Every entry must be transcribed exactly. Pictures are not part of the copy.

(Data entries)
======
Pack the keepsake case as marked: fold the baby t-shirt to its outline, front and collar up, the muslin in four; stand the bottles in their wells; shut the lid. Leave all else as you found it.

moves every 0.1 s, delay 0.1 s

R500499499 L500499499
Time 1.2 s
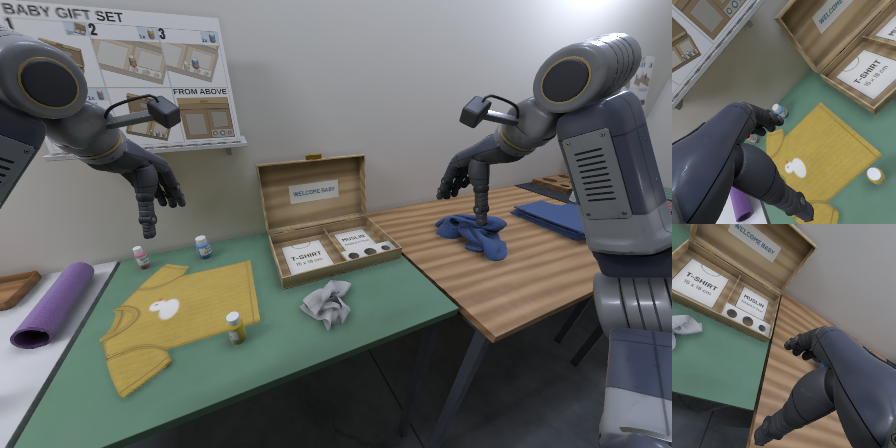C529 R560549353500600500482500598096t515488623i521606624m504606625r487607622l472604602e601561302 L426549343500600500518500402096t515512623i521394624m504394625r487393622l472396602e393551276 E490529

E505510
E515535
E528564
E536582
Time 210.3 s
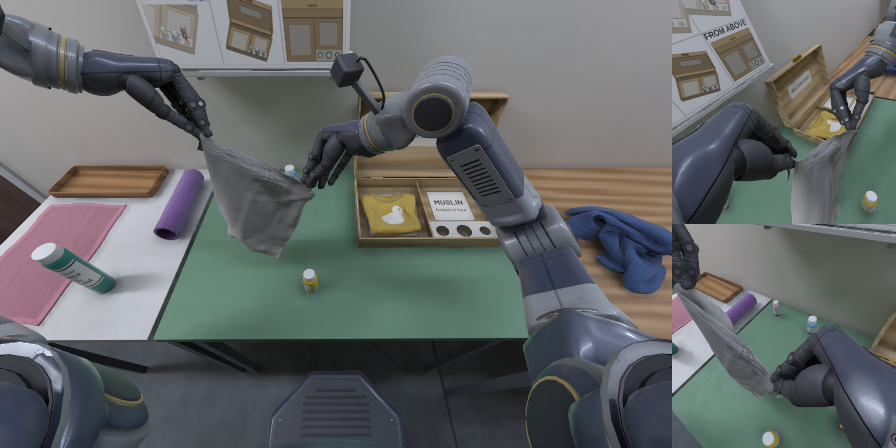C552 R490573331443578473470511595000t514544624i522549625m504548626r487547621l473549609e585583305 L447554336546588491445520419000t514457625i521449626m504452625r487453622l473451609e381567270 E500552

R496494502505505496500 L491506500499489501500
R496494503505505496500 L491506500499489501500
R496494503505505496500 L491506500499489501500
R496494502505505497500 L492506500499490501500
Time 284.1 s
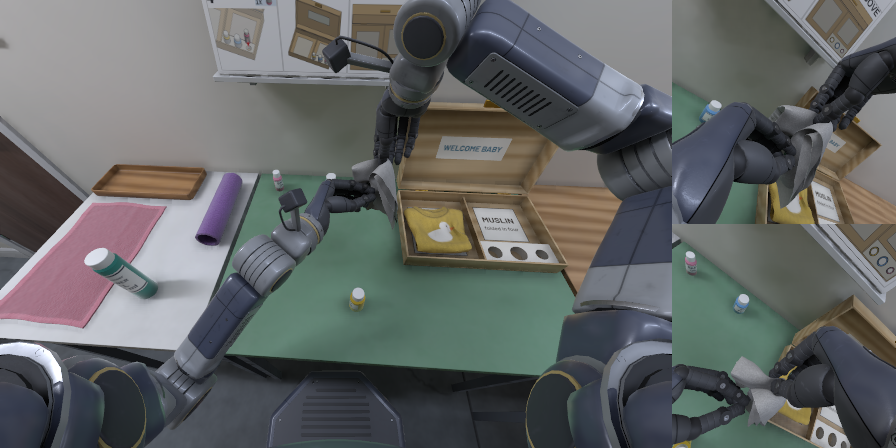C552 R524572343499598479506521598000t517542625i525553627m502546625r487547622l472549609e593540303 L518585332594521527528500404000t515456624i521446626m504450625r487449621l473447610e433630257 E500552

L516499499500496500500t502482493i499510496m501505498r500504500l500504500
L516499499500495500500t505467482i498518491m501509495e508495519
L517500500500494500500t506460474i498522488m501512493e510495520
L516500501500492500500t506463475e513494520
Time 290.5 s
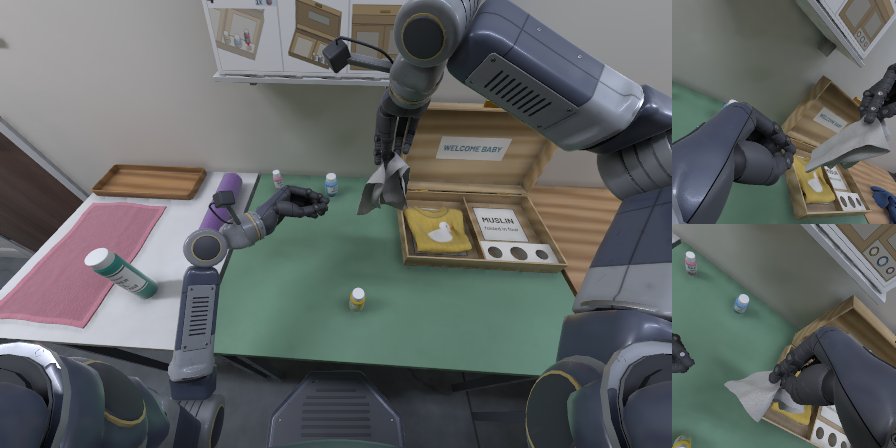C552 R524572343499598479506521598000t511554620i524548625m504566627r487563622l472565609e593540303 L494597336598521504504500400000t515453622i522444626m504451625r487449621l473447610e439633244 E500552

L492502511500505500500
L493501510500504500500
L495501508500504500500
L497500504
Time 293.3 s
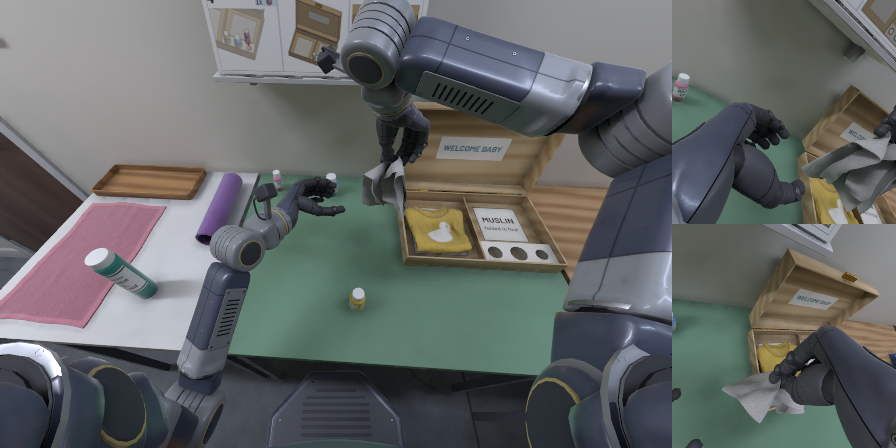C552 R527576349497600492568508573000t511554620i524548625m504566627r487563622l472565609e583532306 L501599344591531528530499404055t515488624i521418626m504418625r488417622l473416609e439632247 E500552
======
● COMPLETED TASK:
Pack the keepsake case as marked: fold the baby t-shirt to its outline, front and collar up, the muslin in four; stand the bottles in their wells; shut the lid. Leave all else as you found it.

moves every 0.1 s, delay 0.1 s

R500499499 L500499499
Time 1.2 s
C529 R560549353500600500482500598096t515488623i521606624m504606625r487607622l472604602e601561302 L426549343500600500518500402096t515512623i521394624m504394625r487393622l472396602e393551276 E490529

E505510
E515535
E528564
E536582
Time 210.3 s
C552 R490573331443578473470511595000t514544624i522549625m504548626r487547621l473549609e585583305 L447554336546588491445520419000t514457625i521449626m504452625r487453622l473451609e381567270 E500552

R496494502505505496500 L491506500499489501500
R496494503505505496500 L491506500499489501500
R496494503505505496500 L491506500499489501500
R496494502505505497500 L492506500499490501500
Time 284.1 s
C552 R524572343499598479506521598000t517542625i525553627m502546625r487547622l472549609e593540303 L518585332594521527528500404000t515456624i521446626m504450625r487449621l473447610e433630257 E500552

L516499499500496500500t502482493i499510496m501505498r500504500l500504500
L516499499500495500500t505467482i498518491m501509495e508495519
L517500500500494500500t506460474i498522488m501512493e510495520
L516500501500492500500t506463475e513494520
Time 290.5 s
C552 R524572343499598479506521598000t511554620i524548625m504566627r487563622l472565609e593540303 L494597336598521504504500400000t515453622i522444626m504451625r487449621l473447610e439633244 E500552

L492502511500505500500
L493501510500504500500
L495501508500504500500
L497500504
Time 293.3 s
C552 R527576349497600492568508573000t511554620i524548625m504566627r487563622l472565609e583532306 L501599344591531528530499404055t515488624i521418626m504418625r488417622l473416609e439632247 E500552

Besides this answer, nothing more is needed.